Posted by alexandra_k on March 28, 2014, at 17:36:17

In reply to Re: increasing sensitivity, posted by alexandra_k on March 27, 2014, at 21:35:09

and i don't know why anybody would expect chemistry people... or bioscience people... to know how to teach. i mean... i started out university with education and english literature and then picked up psychology later... the value of getting all your english literature reading done over the summer prior to class should be obvious to anybody who thinks upon it...

now i'm remembering stuff i read something, something about the number of repetitions a person needs for retention. how the average is... i forget. four or six or something like that... how some 'gifted people' only need hear things once or twice... how others need... many many more repetitions than that... etc.

thinking back to school... the teacher would explain the same thing over and over and over and over and over. and really... probably half the class didn't get it the first time. something distracted them. some kid next to them was fiddling or there was this banging outside or they couldn't see because the piller was in the way or the kid in front was bobbing about... maybe they were hungry or sleepy or... and so on...

i never really worked at high school... but actually, i was placed in the year 13 calculus class for math... it was supposed to be punishment for me. because my current maths teacher couldn't keep throwing me out of class and the calculus was what the head of department happened to have going on at the time... and i think about how they were working... much as we are working now in our chemistry tutorials. teacher would go through some stuff for a bit... then the students would work. and there was a little chatter... but not much. people were working through things individually together. a... fairly nice work environment...

and now i'm thinking about how the curriculum is cumulative... so much of it is repetition on the previous year. i'm thinking... the teacher goes through something then people do the problems and the teacher probably goes through that very same thing again for people who don't feel they get it (and the others overhear that while going about their work). even if you don't get much in the way of homework done... you get lots of repetition of the content just by going to class...

and now i'm thinking that people have 2 years of chemistry in high school. and actually a bit before that there is a bit before that. then they get to university... and much of it is repetition. so they can just turn up to the lectures without having done any preperation whatsoever... they can have their half filled in course notes (that they can probably fill mostly in from memory before the lecture even starts)... they can half heartedly listen to the lecture and half heartedly jot down what they already know... probably while simultaneously wondering where they are going to meet their friends for lunch... for much of the semester.

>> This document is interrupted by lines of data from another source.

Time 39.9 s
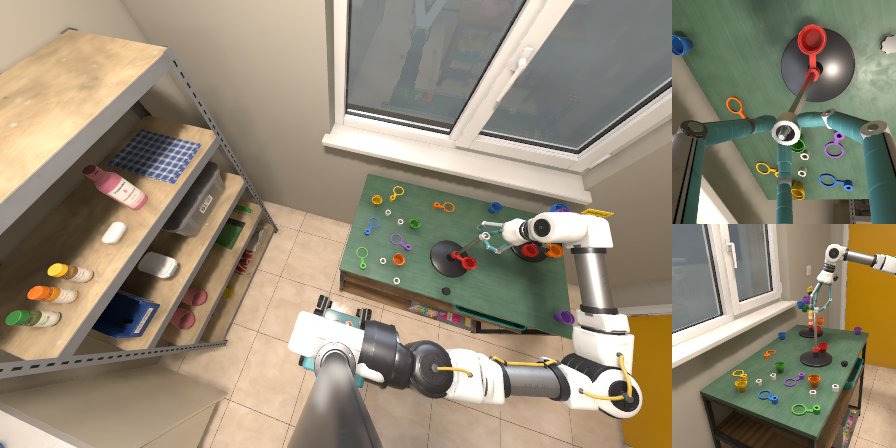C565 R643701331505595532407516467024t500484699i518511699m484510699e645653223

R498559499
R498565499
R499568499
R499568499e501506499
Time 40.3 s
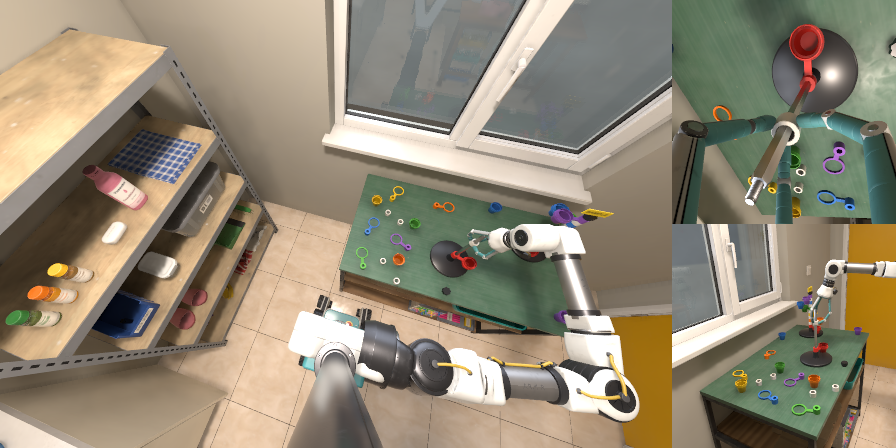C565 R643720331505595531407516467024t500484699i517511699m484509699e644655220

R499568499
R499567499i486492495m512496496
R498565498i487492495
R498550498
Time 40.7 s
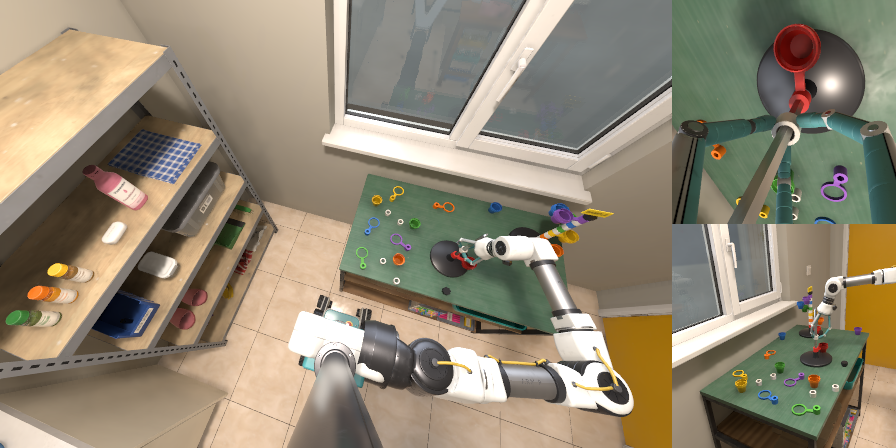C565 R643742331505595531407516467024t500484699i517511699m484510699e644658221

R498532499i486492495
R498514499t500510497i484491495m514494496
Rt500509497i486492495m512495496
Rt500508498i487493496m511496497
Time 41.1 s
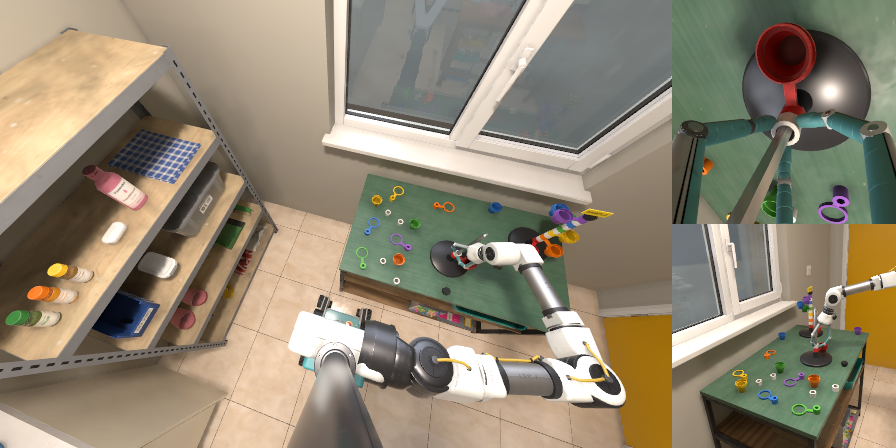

and so the party line is 'you don't have a hope in hell of doing well in the course if you don't have the solid school foundation behind you'. but... if they gave me the lecture notes prior to class... i could do a focused read of them... and i can focus good... then quickly go through them again in the 5 minutes before class while most people are yapping about to their neighbours about sh*t... and then... well, now the playing field is a lot more level when it comes to following along what the lecture is saying in class...

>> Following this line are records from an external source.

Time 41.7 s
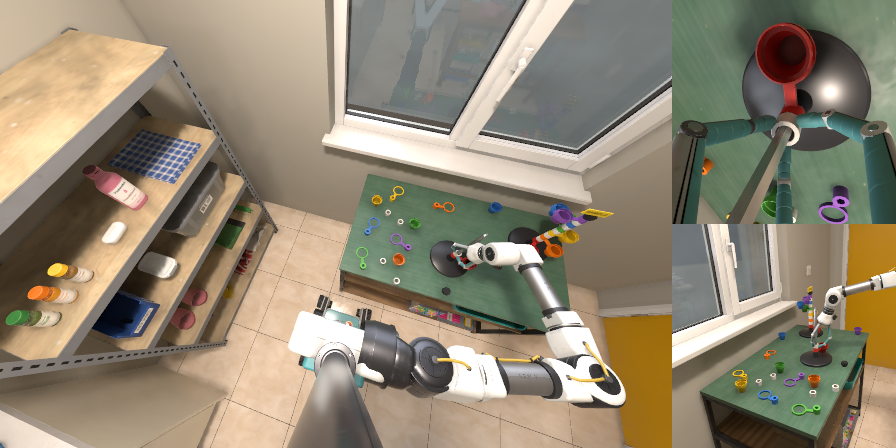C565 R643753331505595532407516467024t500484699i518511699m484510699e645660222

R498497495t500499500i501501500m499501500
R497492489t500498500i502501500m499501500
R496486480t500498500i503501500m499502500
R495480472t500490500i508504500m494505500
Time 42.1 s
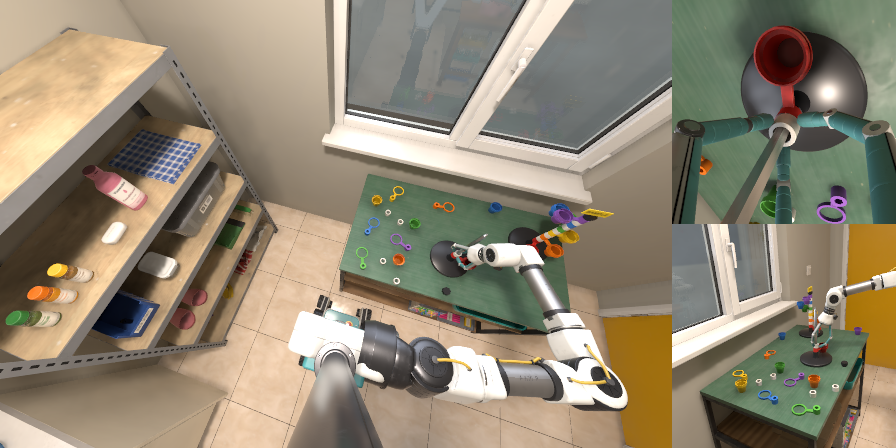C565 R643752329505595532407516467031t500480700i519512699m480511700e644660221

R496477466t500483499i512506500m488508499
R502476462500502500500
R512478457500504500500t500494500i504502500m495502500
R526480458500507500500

i think the lecturers have mostly been spoiled by being sent heaps of really well prepared students. so... they don't know how to teach. they don't need to know how to teach. they don't actually teach. it is just a... culling year. it gets rid of a bunch of the high achievers from high school who basically get lost in the alcohol / drug / sex haze they find their way into in first year...

they think it is about... the content being particularly fast or hard or whatever... i don't think it is about that... i think it is about their teaching / learning methods not being as efficient as they could be. i wonder what the med curriculum is like? most everyone says the amount of information is overwhelming... i couldn't find a lecture schedule... people say it is more like high school because you are with the same bunch of kids for everything all day everyday...

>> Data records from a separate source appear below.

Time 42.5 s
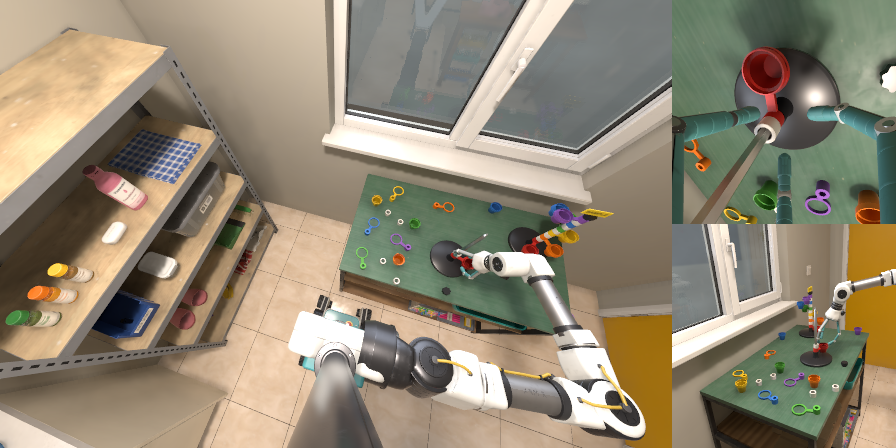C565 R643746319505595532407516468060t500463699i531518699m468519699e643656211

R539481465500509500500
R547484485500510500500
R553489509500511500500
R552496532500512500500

i think... they keep the teaching style like high school (fill in worksheets during lectures) because... the kids doing the best are the kids who worked like that... because they are in the position of hearing it for the 4th or 5th or 8th time... whereas people like me... hear it for the very first time. and then people think i'm dumb or disabled that i can't listen to you talk about stuff that is alien to me while simultaneously drawing branching alkanes with f*ck knows how many methyl groups...

pre-reading? sigh. i'm not entirely sure what to do. i want... i know that people update ppts a bit on the fly... but... the weekend. i need the opportunity to read them in advance of the lectures. everyone would do better working that way (then the content is novel) but... you can't rely on student feedback... its like asking us how best to moderate babble ha... going about this the right way seems important. with the right... manner. not getting people upset. not having them feel criticised. i don't know how to go about this appropriately. :( i don't believe this is a disability issue :( i need full notes to have any chance next year...

if they want to give people a chance who didn't get to go to the best high schools or who didn't work the best in high school (if they really want to make the playing field level as much as they can) then doing things like providing the lecture notes before hand... makes it a little more possible for people like me to play keeping-up.

otherwise... its just about whose parents were rich enough to send them to the better schools with the less dumb teachers with the smaller class sizes with the kids who are eating better so more well rested and alert and less fiddly... its just about those doing well keeping on... and everybody else was just f*ck*d over from the start, really :(

its like... how the maths people... i got tested for the foundations program and... they woudln't tell me how i did - but i think i did quite badly. and the maths lady said something about how the questions were designed to test mathematical ability and not mathematical knowledge. so, for example, there was this one with boxes and shapes in them... then numbers outside the box. and you were supposed to assign a number value to the shapes. she seemed to think that that was a test of mathematical ability and not mathematical knowledge...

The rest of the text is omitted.